While duplicating data and consuming more storage, this option retains the existing Plone 2.1 behavior while adding rdf behavior and is backwards compatible with applications that expect the portal_catalog to contain certain indexes.
A final option would be to copy existing portal_catalog data to an rdf_tool and then delete the catalog indexes for that data so that the data is stored solely in the rdf_tool. This option carries with it the most risk and is not backwards compatible but has no duplication of data.
Another possible option would be to invoke magic and simulate the indexes in portal_catalog with data from the rdf_tool, preserving b/w compat while only storing the data in one place.
Archetype References
This PLIP proposes no changes to the use of AT refs or their API. Like above, the user should have options that allow them to use/leverage their existing AT ref code with an RDF tool.
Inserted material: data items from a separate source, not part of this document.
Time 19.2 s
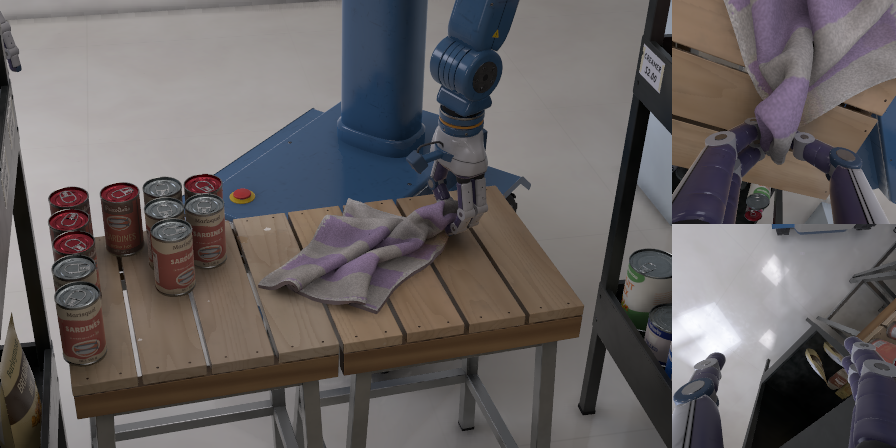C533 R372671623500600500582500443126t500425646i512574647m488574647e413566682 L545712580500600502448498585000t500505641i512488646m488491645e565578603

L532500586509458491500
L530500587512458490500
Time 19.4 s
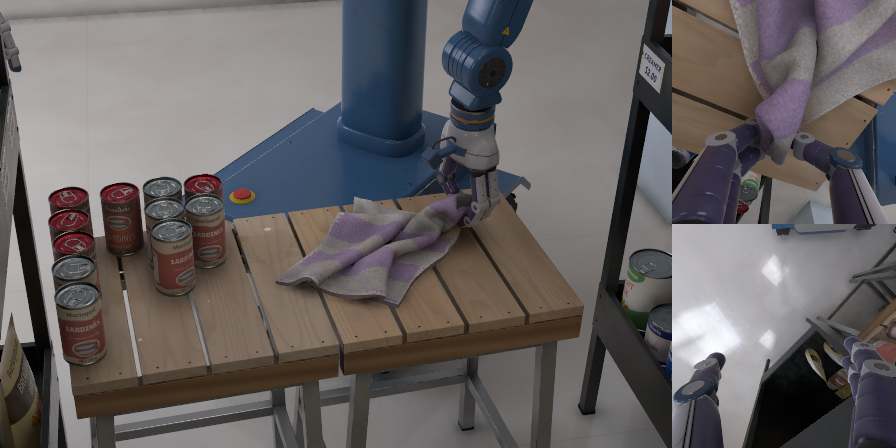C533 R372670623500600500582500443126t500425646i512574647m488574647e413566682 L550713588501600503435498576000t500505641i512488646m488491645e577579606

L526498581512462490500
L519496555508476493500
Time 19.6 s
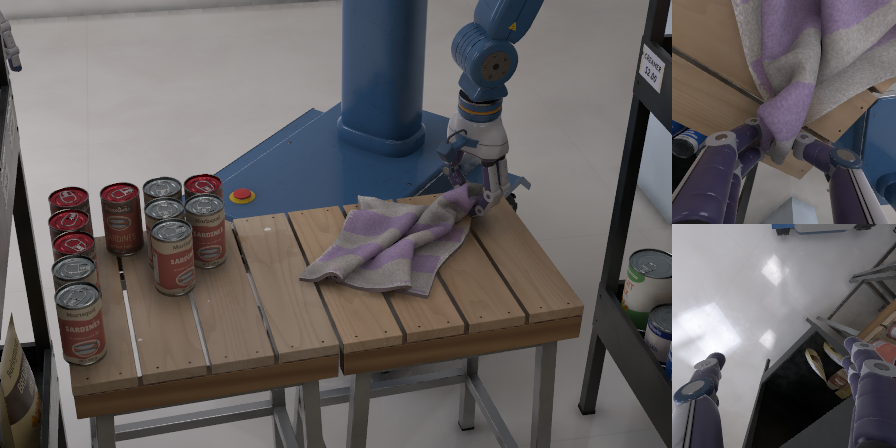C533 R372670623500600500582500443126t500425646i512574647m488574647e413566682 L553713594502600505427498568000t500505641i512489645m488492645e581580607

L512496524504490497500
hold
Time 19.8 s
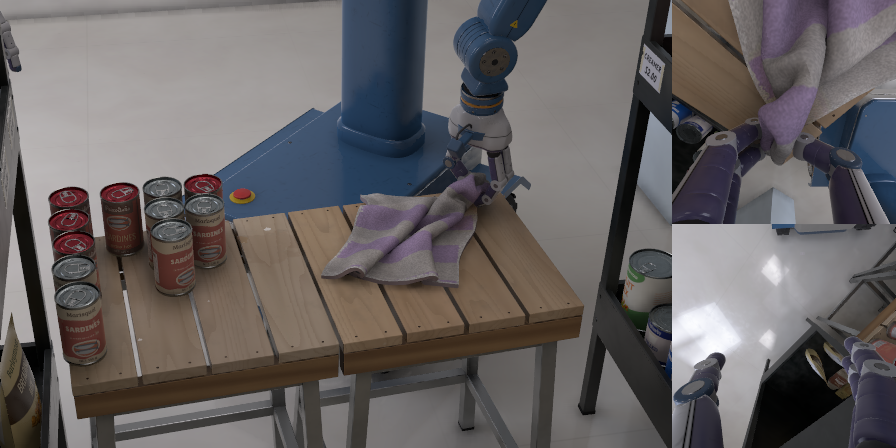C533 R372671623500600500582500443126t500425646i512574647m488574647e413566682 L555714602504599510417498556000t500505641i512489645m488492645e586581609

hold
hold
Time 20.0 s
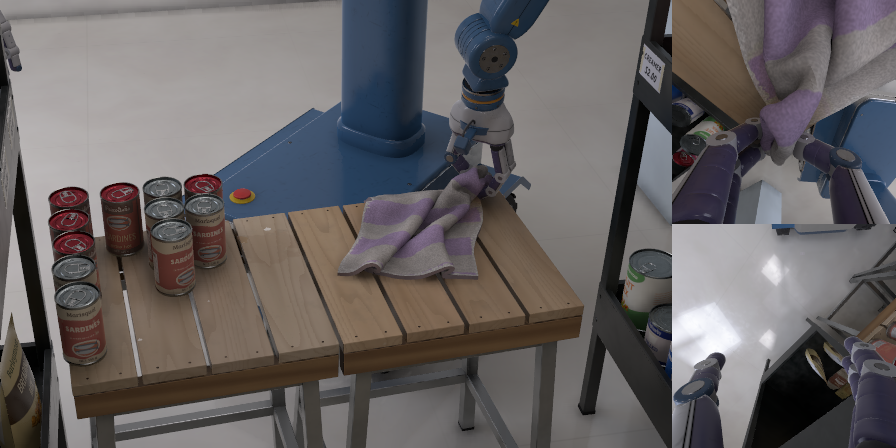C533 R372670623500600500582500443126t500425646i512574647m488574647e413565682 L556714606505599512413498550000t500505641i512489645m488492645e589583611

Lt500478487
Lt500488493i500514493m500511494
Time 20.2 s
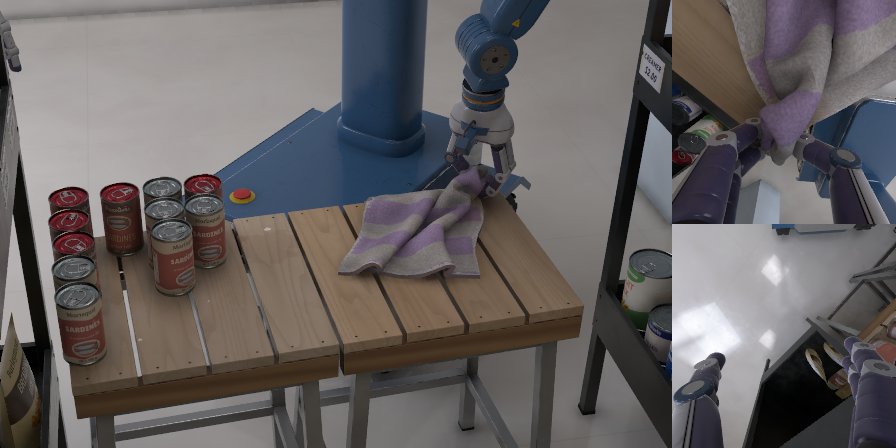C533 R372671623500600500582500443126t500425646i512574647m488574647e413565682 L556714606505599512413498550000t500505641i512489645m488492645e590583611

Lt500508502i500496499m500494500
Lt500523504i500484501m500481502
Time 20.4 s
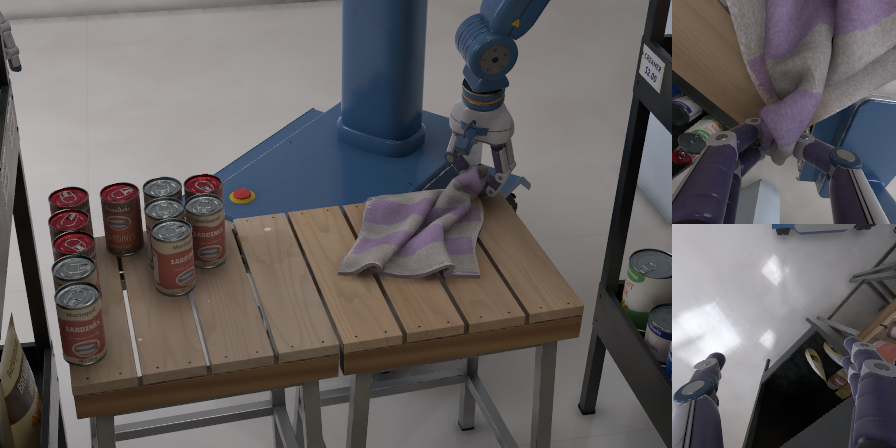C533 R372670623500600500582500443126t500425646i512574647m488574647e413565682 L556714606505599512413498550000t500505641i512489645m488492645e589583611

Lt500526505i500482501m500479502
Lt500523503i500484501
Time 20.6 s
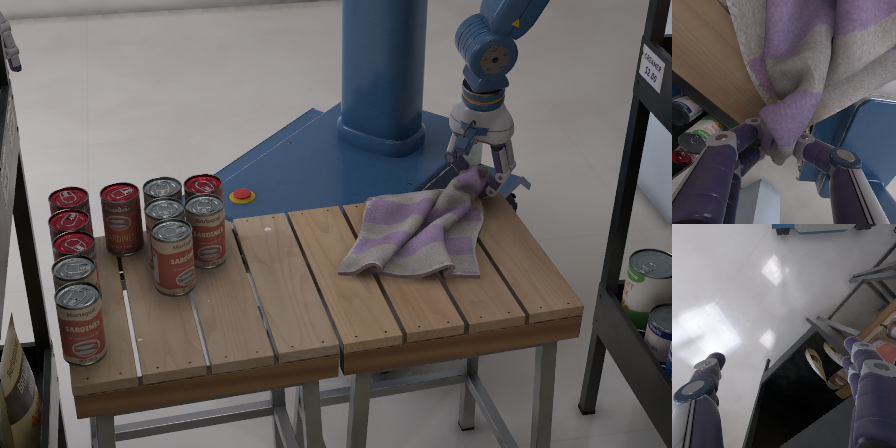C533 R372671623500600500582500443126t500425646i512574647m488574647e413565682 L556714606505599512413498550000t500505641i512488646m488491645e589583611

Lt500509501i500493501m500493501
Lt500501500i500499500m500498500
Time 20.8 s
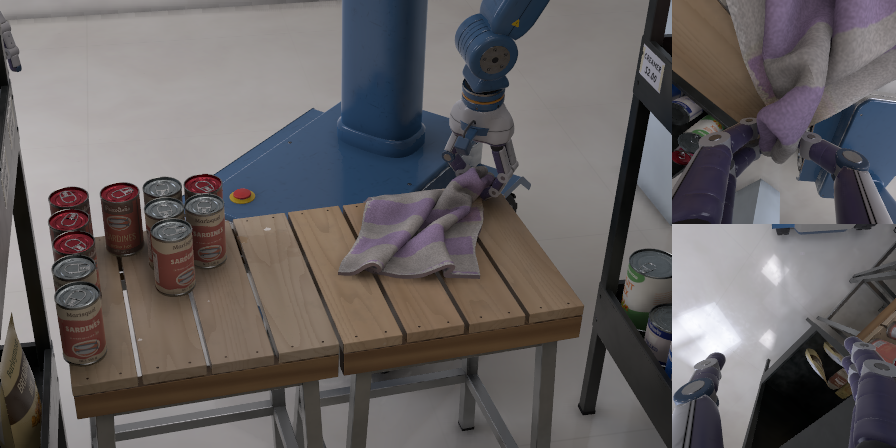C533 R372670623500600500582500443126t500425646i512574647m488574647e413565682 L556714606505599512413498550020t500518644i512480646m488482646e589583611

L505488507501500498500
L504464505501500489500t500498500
I propose to create an rdflib backend that adapts the reference_catalog object to an rdflib Graph object. This does not use the existing rdflib.backends.ZODB backend but instead uses existing AT refs in the reference_catalog as the actual backing store of the graph.
Thus, existing AT ref based applications can have their references represented in RDF data immediately and take advantage of the SPARQL query language to do advanced queries on their AT ref structures without changing any of the existing AT ref code.
Deliverables
rdflib integration into Plone
RDF Graph content object
rdf_tool default graph tool
AT catalog multiplexing support
AT reference wrapping
Risks
rdflib's ZODB storage could turn out to be grossly more inefficient than ZCatalog indexes, but I doubt it, they are both based on the underlying ZODB BTrees and their structures are of essentially the same complexity. The ability to use other backends to store the data could largely mitigate this for huge graphs.
Progress log
mp - first draft Jul 5, 05
some notes
The bigger question I have is that all data for which there is an RDF transform or representation forms part of a bigger overall graph of all data. I presume you are saying 'the graph' is this bigger graph?
In my experience in using RDF in python(and in ZOPE) is that RDF graphs become massive very quickly, and do not work well as single in memory objects or persisted as a flat RDF file in the filesystem. It seems that using the relational database backends for various RDF libraries is more successful.
RDF in Plone is a very good idea. I'd like to more added to the use-cases before an implementation is started.